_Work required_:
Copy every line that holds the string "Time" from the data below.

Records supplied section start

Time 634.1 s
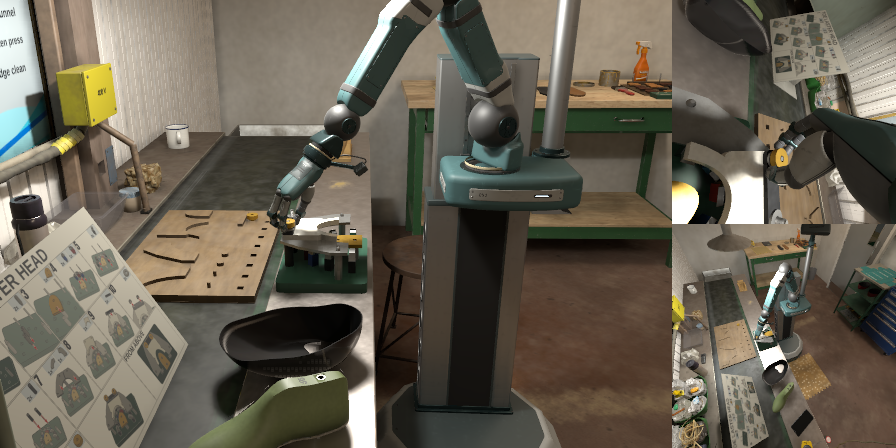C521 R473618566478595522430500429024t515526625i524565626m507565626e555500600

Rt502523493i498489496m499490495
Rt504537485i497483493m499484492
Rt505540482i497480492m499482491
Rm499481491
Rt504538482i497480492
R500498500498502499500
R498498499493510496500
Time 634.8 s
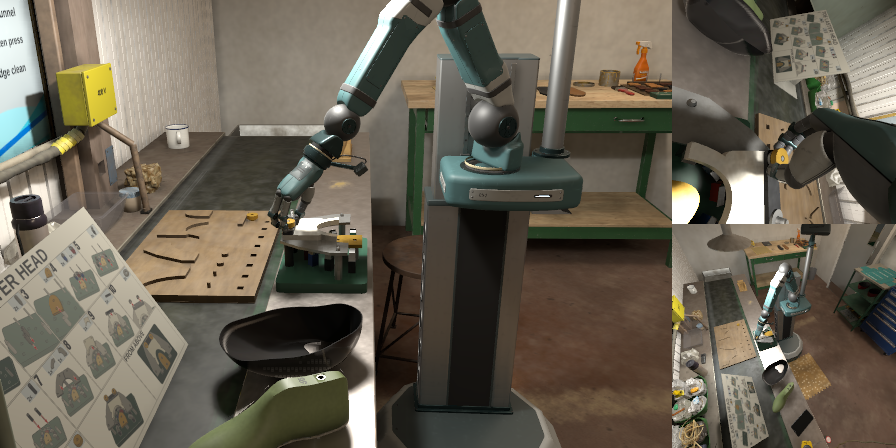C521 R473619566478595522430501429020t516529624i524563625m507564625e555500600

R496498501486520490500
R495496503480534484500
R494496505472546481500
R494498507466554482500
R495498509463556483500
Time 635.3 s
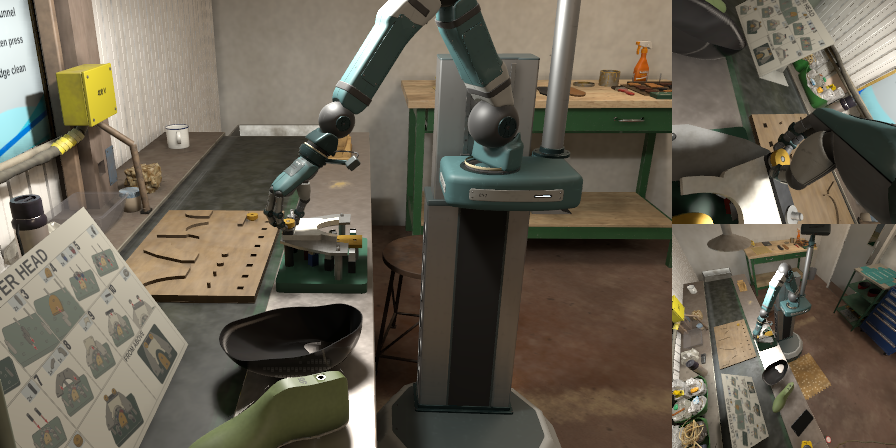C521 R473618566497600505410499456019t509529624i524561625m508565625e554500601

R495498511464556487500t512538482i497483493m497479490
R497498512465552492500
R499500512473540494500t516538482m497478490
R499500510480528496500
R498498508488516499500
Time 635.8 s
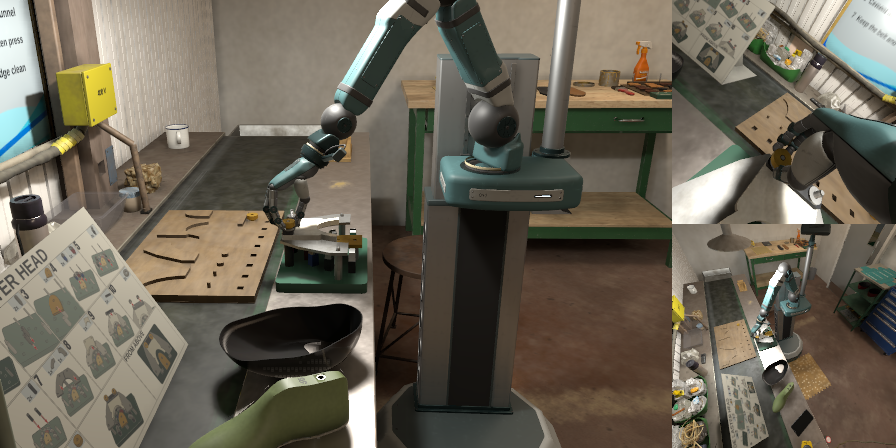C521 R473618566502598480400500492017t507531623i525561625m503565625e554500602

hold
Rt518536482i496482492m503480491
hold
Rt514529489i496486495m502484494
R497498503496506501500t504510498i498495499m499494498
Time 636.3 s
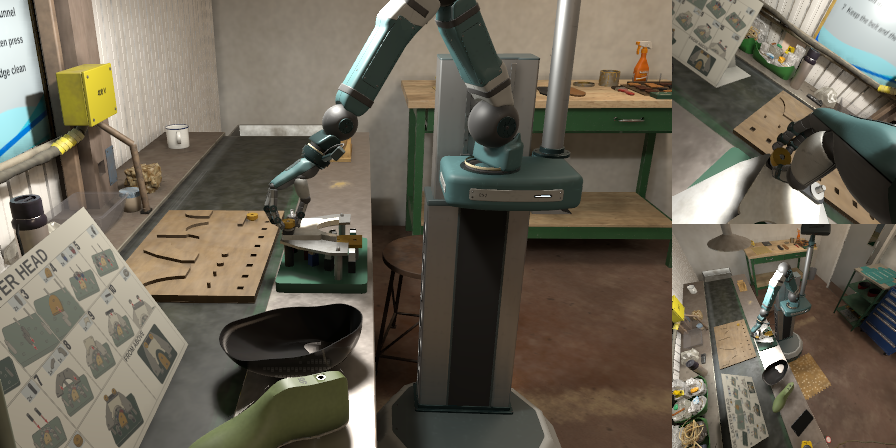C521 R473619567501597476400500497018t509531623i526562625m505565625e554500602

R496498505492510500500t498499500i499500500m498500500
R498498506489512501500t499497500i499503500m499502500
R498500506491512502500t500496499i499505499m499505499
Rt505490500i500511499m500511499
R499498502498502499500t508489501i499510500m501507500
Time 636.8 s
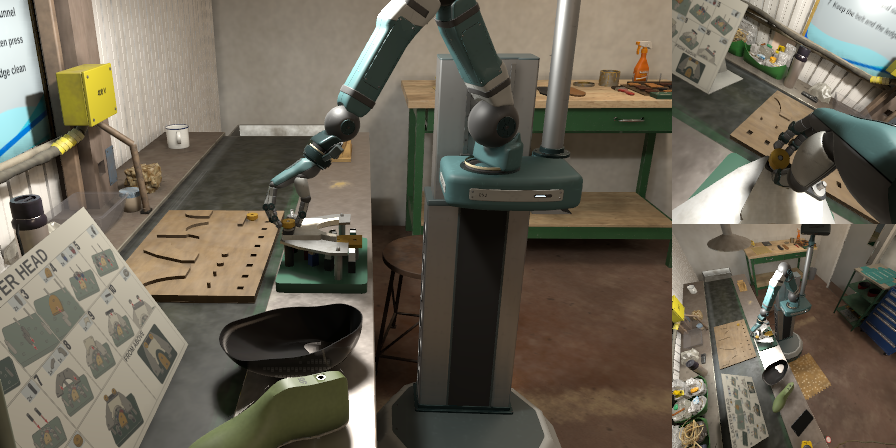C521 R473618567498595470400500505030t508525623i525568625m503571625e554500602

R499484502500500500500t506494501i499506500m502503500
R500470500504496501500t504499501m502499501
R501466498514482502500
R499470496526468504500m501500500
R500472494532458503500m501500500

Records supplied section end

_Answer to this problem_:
Time 634.1 s
Time 634.8 s
Time 635.3 s
Time 635.8 s
Time 636.3 s
Time 636.8 s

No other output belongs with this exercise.